Nicos Anastasiades must rebuild trust with the international community as a first step to put the island on the road to stability
Cyprus, the country now seen as the eurozone's next flashpoint, has a new president. Fifty-three years after winning independence from Britain, 39 after being invaded and partitioned and barely a decade since it joined the EU, the island nation has elevated Nicos Anastasiades, leader of the conservative Democratic Rally party (Disy), to the most powerful post in the land. Romping home with 57.48% of the vote – a presidential all-time high – will make victory sweeter. Stavros Malas, his communist-backed opponent, came in with 42.52%.
Anastasiades has craved this job longer and more ardently than anyone else in the Byzantine world that is Cyprus's political scene.
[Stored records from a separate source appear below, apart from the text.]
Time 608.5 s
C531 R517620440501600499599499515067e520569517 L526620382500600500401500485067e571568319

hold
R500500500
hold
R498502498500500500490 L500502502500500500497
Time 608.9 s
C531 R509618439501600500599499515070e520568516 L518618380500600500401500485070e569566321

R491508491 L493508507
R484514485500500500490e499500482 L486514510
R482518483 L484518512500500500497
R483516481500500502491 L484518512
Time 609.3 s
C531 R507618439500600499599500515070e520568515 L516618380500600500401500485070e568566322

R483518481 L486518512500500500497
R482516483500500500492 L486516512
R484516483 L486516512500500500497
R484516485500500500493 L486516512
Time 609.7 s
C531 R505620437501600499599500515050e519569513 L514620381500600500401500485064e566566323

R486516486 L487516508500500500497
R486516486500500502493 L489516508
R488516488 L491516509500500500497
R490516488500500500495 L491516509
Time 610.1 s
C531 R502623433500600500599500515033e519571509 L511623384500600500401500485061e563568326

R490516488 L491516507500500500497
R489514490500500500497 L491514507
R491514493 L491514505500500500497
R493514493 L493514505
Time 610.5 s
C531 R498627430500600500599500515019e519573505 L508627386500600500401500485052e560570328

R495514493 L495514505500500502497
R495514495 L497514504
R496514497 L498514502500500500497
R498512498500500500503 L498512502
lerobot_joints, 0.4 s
And yet the saying "be careful what you wish for" comes to mind. The 66-year-old chain-smoking lawyer will replace Antonis Samaras, his equally ambitious colleague in Athens, in holding the eurozone's most unenviable brief when he finally assumes office this week.
Cyprus, like Greece, its closest eurozone partner, is in economic freefall – teetering on the brink of bankruptcy, trapped in recession and, with 50,000 people out of work, mired in record rates of joblessness and despair. Unlike Greece, it doesn't even have a lifeline to make light of the fall. Not since Greek Cypriots were forced to reboot their economy – and lifestyles – in the wake of the Turkish army's incursion in 1974 have they faced such a challenge. And the telltale signs of deprivation and depression – the angry graffiti, soup kitchens and empty shops – are there for all to see.
Anastasiades knows that the hard work begins now. And, with the slightly impatient air of the British-trained barrister that he is, he has been quick to say all the right things in his hour of victory. With one eye to Greece – whose own destiny within the family of eurozone nations is still far from assured – he has announced that his top priority will be clawing back the credibility lost through prevarication and foot-dragging by Demetris Christofias, the communist he replaces.
His second will be stabilising the economy by finally concluding the painstaking negotiations that have held up a rescue programme since June last year. It will be a race against time. Cyprus is shut out of international capital markets and only has enough funds to keep going until April.
In a replay of the Greek scenario, debt repayments loom. An estimated €200m in licence fees – paid by energy companies to conduct exploratory drills for natural gas and oil reserves in the seabed off the island – has helped the economy but not for long. To keep bankruptcy at bay a real lifeline will have to be found. If, as expected, it is in the region of €17bn, the equivalent of the island's annual economic output, it is likely to come with particularly onerous conditions.
That Greece has been largely to blame for Cyprus's plight is an open secret much discussed – and regretted – in the corridors of Nicosia's finance ministry. In private, Greek Cypriots will tell you there is little love lost between them and their cousins in Athens. After all, they say, had they not stood by Greece "in the name of solidarity" when it restructured its debt, Cypriot banks would not have incurred the gargantuan losses – which at €4.5bn are roughly 25% of GDP – that tipped the island into crisis almost overnight.
But Greece can also offer important lessons. And the first is the need to rebuild trust with an international community that until now has been far from convinced that Cyprus will actually do what it says. Indicative of that lack of trust are the accusations – made mostly by Germany – that the island is a haven for Russian oligarchs bent on hiding their ill-gotten gains.
But such charges are overblown. Precisely because the financial services sector is the engine that keeps the Cypriot economy going, Nicosia has actually gone out of its way to crack down on money-laundering since admission to the eurozone in 2008.
Like much of the ill-humour that has sporadically emerged among partners throughout the eurozone crisis, it points to a wider picture – in this case infighting in Berlin ahead of elections in September and the desire to keep German voters happy by piling the pressure on Russia to contribute to a bailout.
Both Berlin and Paris – reflecting creditors at the EU, ECB and IMF – have already made clear, in a statement, that they want Anastasiades to implement painful reforms. He has the mandate to do it. And the clout. Just as in 2004 when he went against the grain supporting the infamous Annan peace plan to reunite the island – and in so doing put his own political career at stake – Anastasiades must now take on the anti-austerity warmongers who will doubtless oppose change.
It is the only way to ensure that Cyprus does not become the eurozone's next flashpoint. And in putting Aphrodite's isle back on the road to normality, it will assure him a much bigger place in history that most leaders would crave.